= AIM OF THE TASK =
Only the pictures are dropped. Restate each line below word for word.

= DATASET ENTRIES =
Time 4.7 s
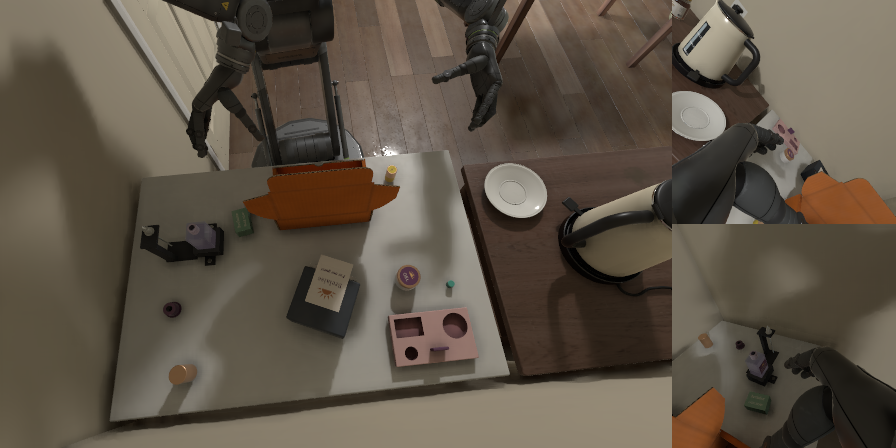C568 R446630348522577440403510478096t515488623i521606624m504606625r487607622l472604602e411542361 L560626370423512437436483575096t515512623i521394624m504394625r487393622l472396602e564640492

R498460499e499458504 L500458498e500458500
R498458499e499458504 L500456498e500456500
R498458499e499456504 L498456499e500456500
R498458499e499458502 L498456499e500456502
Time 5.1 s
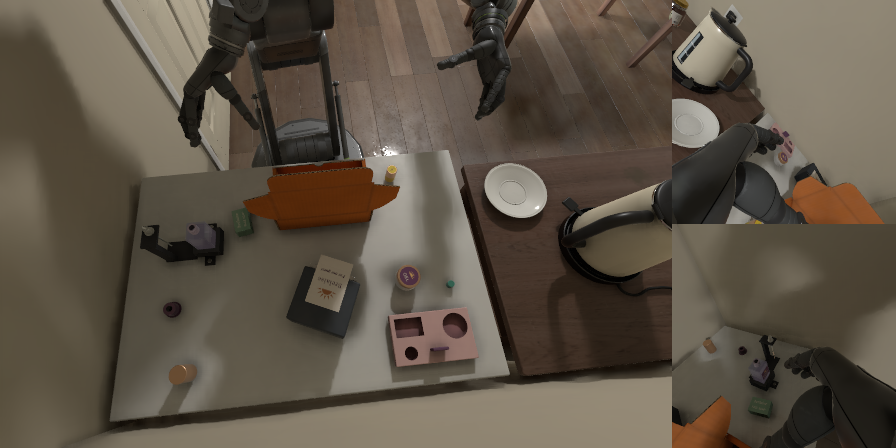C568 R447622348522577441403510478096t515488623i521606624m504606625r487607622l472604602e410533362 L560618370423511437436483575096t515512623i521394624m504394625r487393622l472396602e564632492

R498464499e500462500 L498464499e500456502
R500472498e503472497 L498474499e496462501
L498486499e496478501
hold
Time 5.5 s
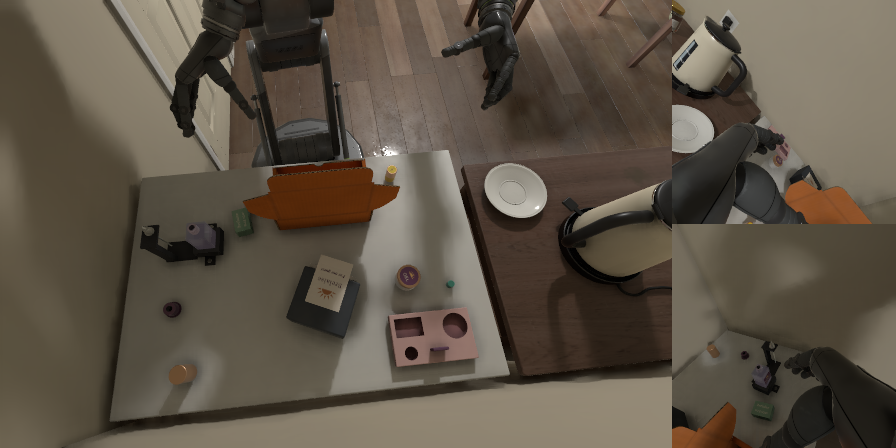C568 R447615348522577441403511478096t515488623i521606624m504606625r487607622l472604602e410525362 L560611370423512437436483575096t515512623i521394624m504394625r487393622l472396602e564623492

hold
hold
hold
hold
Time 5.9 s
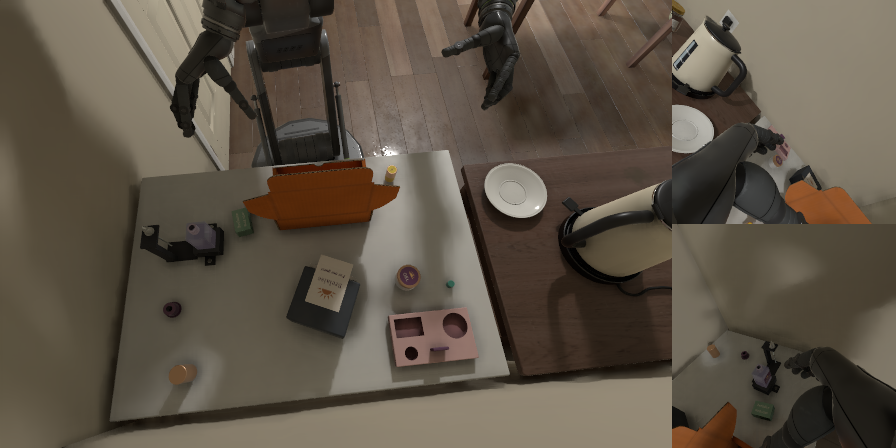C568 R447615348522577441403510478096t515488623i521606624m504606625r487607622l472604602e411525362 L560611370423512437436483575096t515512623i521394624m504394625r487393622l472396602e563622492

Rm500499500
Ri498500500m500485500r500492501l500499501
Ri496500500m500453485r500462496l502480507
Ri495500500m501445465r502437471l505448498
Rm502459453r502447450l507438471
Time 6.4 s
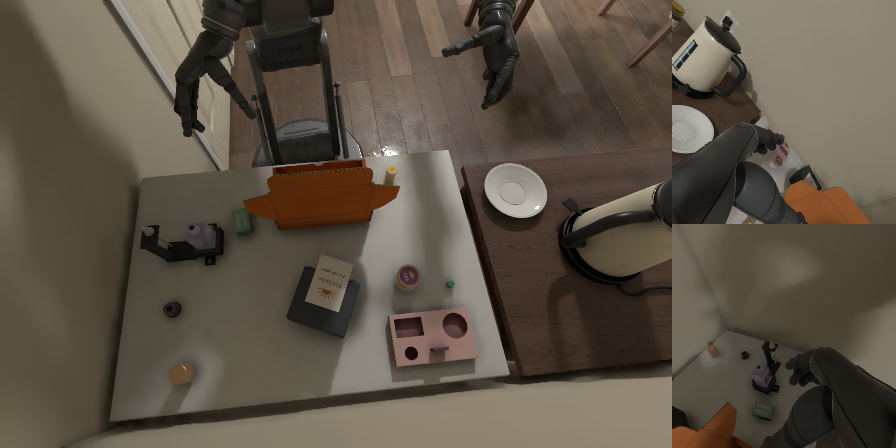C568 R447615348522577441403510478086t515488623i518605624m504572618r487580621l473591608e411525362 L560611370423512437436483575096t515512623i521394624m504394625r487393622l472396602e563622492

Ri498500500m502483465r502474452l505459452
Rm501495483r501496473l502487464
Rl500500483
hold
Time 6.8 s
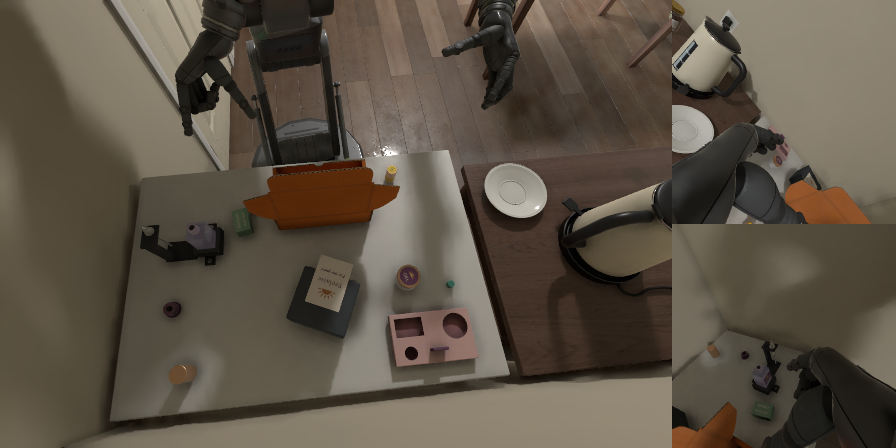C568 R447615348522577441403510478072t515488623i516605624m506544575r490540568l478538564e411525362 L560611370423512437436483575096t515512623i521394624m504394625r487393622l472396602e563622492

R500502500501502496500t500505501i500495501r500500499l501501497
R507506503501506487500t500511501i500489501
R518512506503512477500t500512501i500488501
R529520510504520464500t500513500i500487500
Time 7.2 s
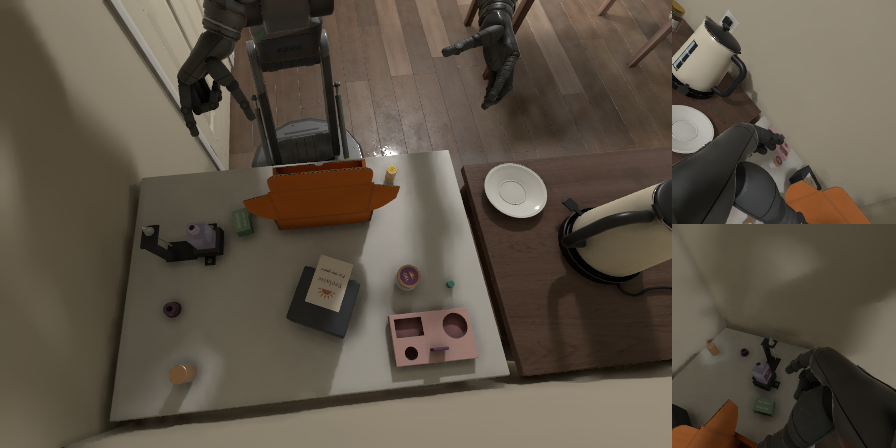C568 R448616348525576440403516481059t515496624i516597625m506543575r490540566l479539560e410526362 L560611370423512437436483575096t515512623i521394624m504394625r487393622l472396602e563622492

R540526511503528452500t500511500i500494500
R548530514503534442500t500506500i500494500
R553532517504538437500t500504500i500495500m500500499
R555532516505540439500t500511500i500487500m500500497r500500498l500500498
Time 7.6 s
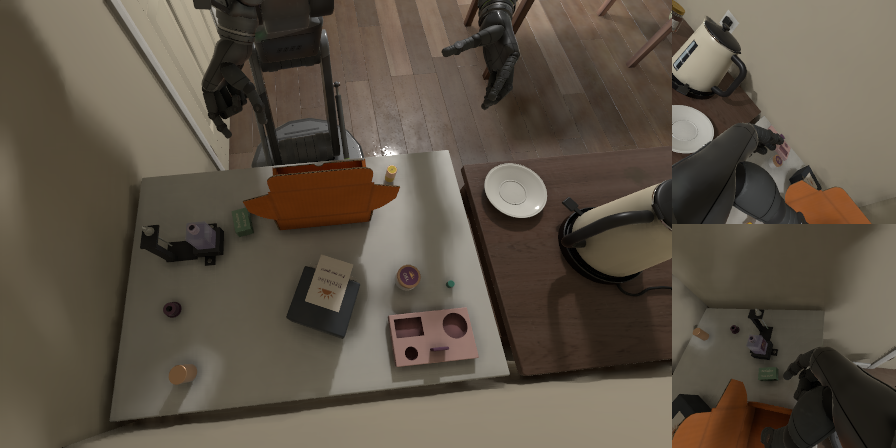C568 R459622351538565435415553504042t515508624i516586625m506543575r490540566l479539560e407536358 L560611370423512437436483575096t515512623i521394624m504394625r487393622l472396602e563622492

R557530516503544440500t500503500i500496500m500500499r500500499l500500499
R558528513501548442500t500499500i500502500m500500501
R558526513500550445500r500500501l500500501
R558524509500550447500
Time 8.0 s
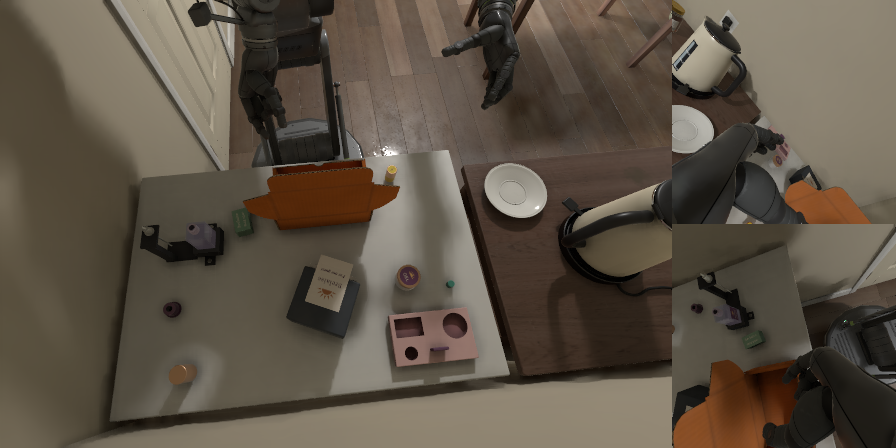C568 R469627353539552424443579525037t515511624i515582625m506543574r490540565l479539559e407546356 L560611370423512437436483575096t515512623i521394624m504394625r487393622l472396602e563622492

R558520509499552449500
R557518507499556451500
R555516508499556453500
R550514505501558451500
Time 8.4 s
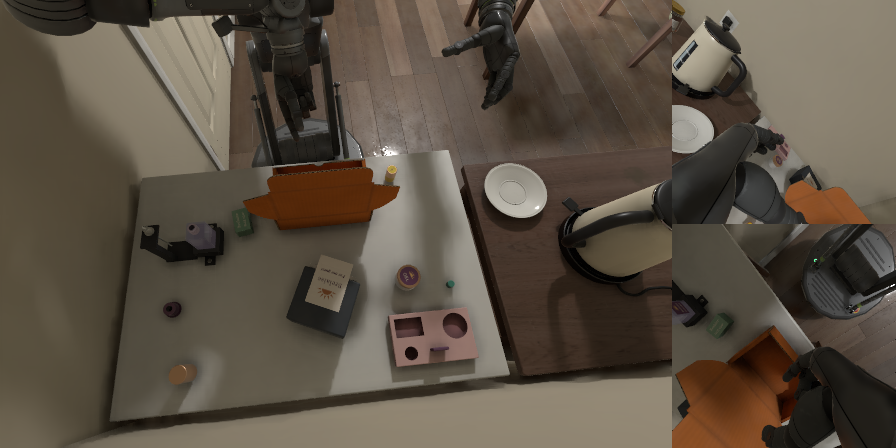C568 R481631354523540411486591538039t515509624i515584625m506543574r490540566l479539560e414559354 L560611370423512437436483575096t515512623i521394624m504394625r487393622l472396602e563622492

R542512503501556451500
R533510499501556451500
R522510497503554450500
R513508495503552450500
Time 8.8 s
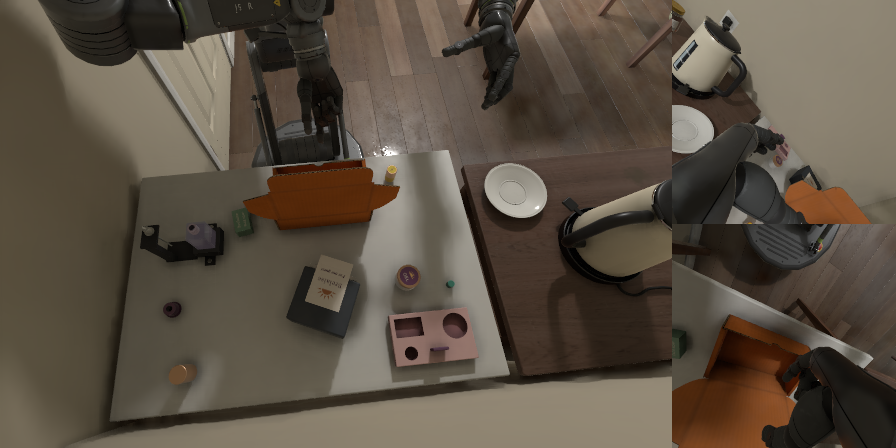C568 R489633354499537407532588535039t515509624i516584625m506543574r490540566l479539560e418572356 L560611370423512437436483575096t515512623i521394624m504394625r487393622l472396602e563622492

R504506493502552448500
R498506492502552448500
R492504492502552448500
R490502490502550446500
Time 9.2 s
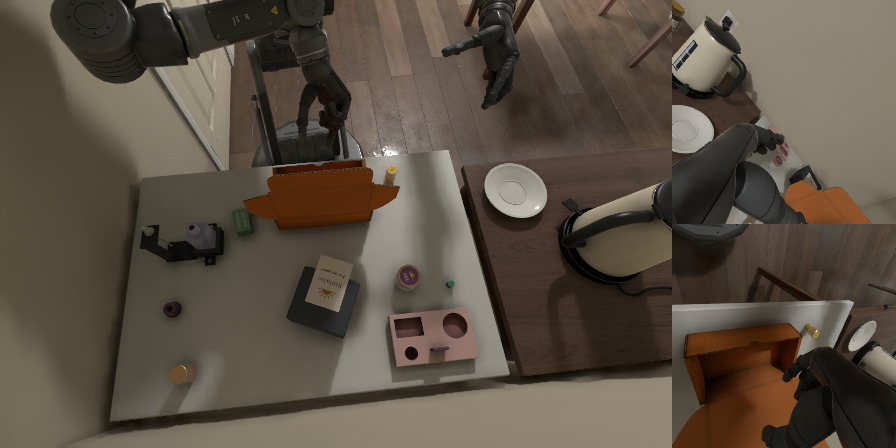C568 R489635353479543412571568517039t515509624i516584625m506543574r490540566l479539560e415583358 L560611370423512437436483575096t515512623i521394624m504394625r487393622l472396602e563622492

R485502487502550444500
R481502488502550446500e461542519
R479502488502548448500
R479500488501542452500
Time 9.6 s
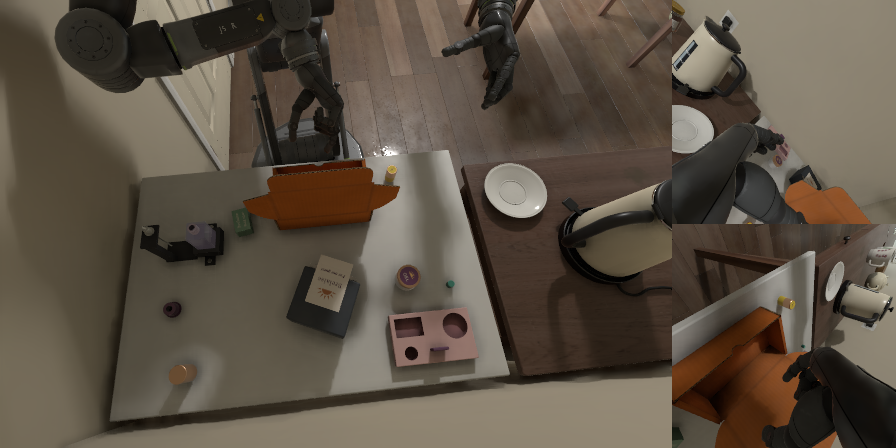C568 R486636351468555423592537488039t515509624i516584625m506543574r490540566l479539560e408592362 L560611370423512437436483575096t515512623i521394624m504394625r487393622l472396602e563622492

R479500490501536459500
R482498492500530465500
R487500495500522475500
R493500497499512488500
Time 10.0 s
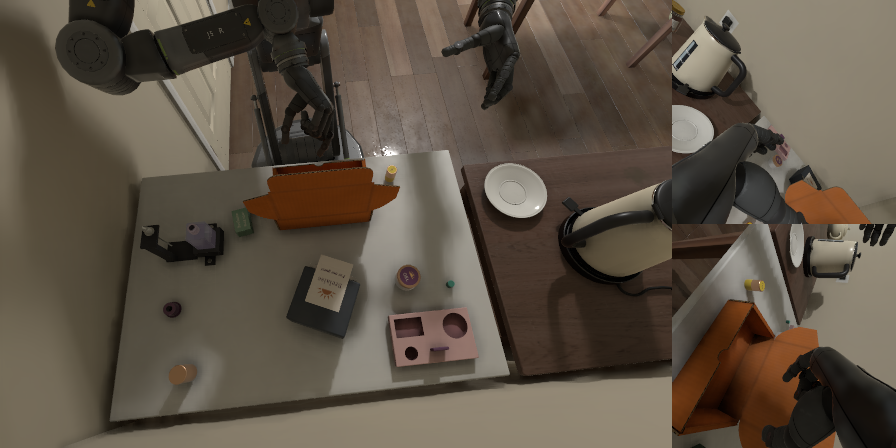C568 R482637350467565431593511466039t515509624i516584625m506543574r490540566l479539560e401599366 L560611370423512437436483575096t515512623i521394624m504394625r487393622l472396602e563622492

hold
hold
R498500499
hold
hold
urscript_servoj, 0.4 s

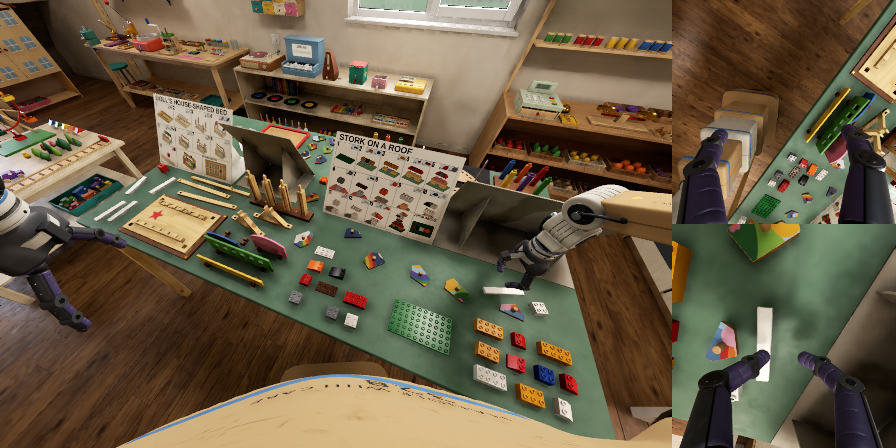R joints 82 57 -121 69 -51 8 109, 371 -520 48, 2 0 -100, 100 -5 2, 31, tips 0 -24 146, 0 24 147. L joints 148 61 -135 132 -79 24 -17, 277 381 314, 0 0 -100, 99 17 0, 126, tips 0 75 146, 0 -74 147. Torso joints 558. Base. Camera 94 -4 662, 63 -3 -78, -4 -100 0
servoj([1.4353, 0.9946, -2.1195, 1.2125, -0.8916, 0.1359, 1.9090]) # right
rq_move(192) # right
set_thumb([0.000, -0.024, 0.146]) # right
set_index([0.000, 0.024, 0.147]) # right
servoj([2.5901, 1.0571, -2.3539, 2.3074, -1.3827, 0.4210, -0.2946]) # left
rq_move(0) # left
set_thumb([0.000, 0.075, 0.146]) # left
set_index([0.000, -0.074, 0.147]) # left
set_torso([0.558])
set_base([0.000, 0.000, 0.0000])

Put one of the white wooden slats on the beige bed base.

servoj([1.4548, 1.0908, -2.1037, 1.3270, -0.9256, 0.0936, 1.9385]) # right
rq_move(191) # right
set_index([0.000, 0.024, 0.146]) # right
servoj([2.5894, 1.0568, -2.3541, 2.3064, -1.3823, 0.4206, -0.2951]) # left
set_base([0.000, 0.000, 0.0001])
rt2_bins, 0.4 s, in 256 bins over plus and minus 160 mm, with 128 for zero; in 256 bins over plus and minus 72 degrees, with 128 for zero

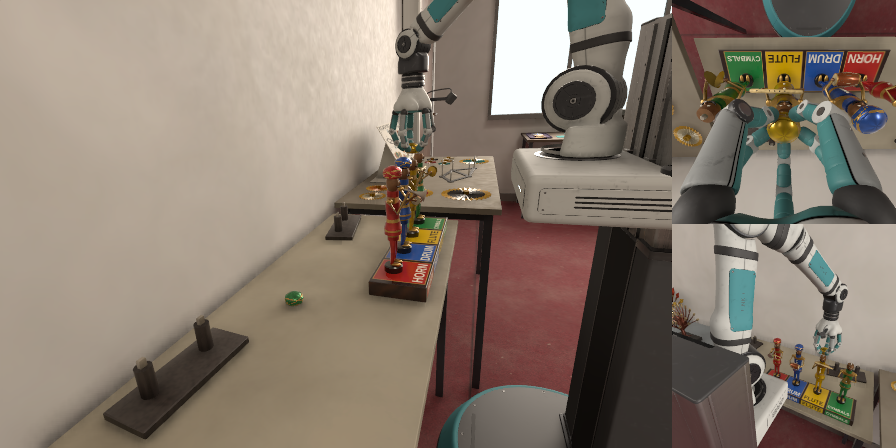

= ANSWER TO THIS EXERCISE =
Time 4.7 s
C568 R446630348522577440403510478096t515488623i521606624m504606625r487607622l472604602e411542361 L560626370423512437436483575096t515512623i521394624m504394625r487393622l472396602e564640492

R498460499e499458504 L500458498e500458500
R498458499e499458504 L500456498e500456500
R498458499e499456504 L498456499e500456500
R498458499e499458502 L498456499e500456502
Time 5.1 s
C568 R447622348522577441403510478096t515488623i521606624m504606625r487607622l472604602e410533362 L560618370423511437436483575096t515512623i521394624m504394625r487393622l472396602e564632492

R498464499e500462500 L498464499e500456502
R500472498e503472497 L498474499e496462501
L498486499e496478501
hold
Time 5.5 s
C568 R447615348522577441403511478096t515488623i521606624m504606625r487607622l472604602e410525362 L560611370423512437436483575096t515512623i521394624m504394625r487393622l472396602e564623492

hold
hold
hold
hold
Time 5.9 s
C568 R447615348522577441403510478096t515488623i521606624m504606625r487607622l472604602e411525362 L560611370423512437436483575096t515512623i521394624m504394625r487393622l472396602e563622492

Rm500499500
Ri498500500m500485500r500492501l500499501
Ri496500500m500453485r500462496l502480507
Ri495500500m501445465r502437471l505448498
Rm502459453r502447450l507438471
Time 6.4 s
C568 R447615348522577441403510478086t515488623i518605624m504572618r487580621l473591608e411525362 L560611370423512437436483575096t515512623i521394624m504394625r487393622l472396602e563622492

Ri498500500m502483465r502474452l505459452
Rm501495483r501496473l502487464
Rl500500483
hold
Time 6.8 s
C568 R447615348522577441403510478072t515488623i516605624m506544575r490540568l478538564e411525362 L560611370423512437436483575096t515512623i521394624m504394625r487393622l472396602e563622492

R500502500501502496500t500505501i500495501r500500499l501501497
R507506503501506487500t500511501i500489501
R518512506503512477500t500512501i500488501
R529520510504520464500t500513500i500487500
Time 7.2 s
C568 R448616348525576440403516481059t515496624i516597625m506543575r490540566l479539560e410526362 L560611370423512437436483575096t515512623i521394624m504394625r487393622l472396602e563622492

R540526511503528452500t500511500i500494500
R548530514503534442500t500506500i500494500
R553532517504538437500t500504500i500495500m500500499
R555532516505540439500t500511500i500487500m500500497r500500498l500500498
Time 7.6 s
C568 R459622351538565435415553504042t515508624i516586625m506543575r490540566l479539560e407536358 L560611370423512437436483575096t515512623i521394624m504394625r487393622l472396602e563622492

R557530516503544440500t500503500i500496500m500500499r500500499l500500499
R558528513501548442500t500499500i500502500m500500501
R558526513500550445500r500500501l500500501
R558524509500550447500
Time 8.0 s
C568 R469627353539552424443579525037t515511624i515582625m506543574r490540565l479539559e407546356 L560611370423512437436483575096t515512623i521394624m504394625r487393622l472396602e563622492

R558520509499552449500
R557518507499556451500
R555516508499556453500
R550514505501558451500
Time 8.4 s
C568 R481631354523540411486591538039t515509624i515584625m506543574r490540566l479539560e414559354 L560611370423512437436483575096t515512623i521394624m504394625r487393622l472396602e563622492

R542512503501556451500
R533510499501556451500
R522510497503554450500
R513508495503552450500
Time 8.8 s
C568 R489633354499537407532588535039t515509624i516584625m506543574r490540566l479539560e418572356 L560611370423512437436483575096t515512623i521394624m504394625r487393622l472396602e563622492

R504506493502552448500
R498506492502552448500
R492504492502552448500
R490502490502550446500
Time 9.2 s
C568 R489635353479543412571568517039t515509624i516584625m506543574r490540566l479539560e415583358 L560611370423512437436483575096t515512623i521394624m504394625r487393622l472396602e563622492

R485502487502550444500
R481502488502550446500e461542519
R479502488502548448500
R479500488501542452500
Time 9.6 s
C568 R486636351468555423592537488039t515509624i516584625m506543574r490540566l479539560e408592362 L560611370423512437436483575096t515512623i521394624m504394625r487393622l472396602e563622492

R479500490501536459500
R482498492500530465500
R487500495500522475500
R493500497499512488500
Time 10.0 s
C568 R482637350467565431593511466039t515509624i516584625m506543574r490540566l479539560e401599366 L560611370423512437436483575096t515512623i521394624m504394625r487393622l472396602e563622492

hold
hold
R498500499
hold
hold
urscript_servoj, 0.4 s

R joints 82 57 -121 69 -51 8 109, 371 -520 48, 2 0 -100, 100 -5 2, 31, tips 0 -24 146, 0 24 147. L joints 148 61 -135 132 -79 24 -17, 277 381 314, 0 0 -100, 99 17 0, 126, tips 0 75 146, 0 -74 147. Torso joints 558. Base. Camera 94 -4 662, 63 -3 -78, -4 -100 0
servoj([1.4353, 0.9946, -2.1195, 1.2125, -0.8916, 0.1359, 1.9090]) # right
rq_move(192) # right
set_thumb([0.000, -0.024, 0.146]) # right
set_index([0.000, 0.024, 0.147]) # right
servoj([2.5901, 1.0571, -2.3539, 2.3074, -1.3827, 0.4210, -0.2946]) # left
rq_move(0) # left
set_thumb([0.000, 0.075, 0.146]) # left
set_index([0.000, -0.074, 0.147]) # left
set_torso([0.558])
set_base([0.000, 0.000, 0.0000])

Put one of the white wooden slats on the beige bed base.

servoj([1.4548, 1.0908, -2.1037, 1.3270, -0.9256, 0.0936, 1.9385]) # right
rq_move(191) # right
set_index([0.000, 0.024, 0.146]) # right
servoj([2.5894, 1.0568, -2.3541, 2.3064, -1.3823, 0.4206, -0.2951]) # left
set_base([0.000, 0.000, 0.0001])
rt2_bins, 0.4 s, in 256 bins over plus and minus 160 mm, with 128 for zero; in 256 bins over plus and minus 72 degrees, with 128 for zero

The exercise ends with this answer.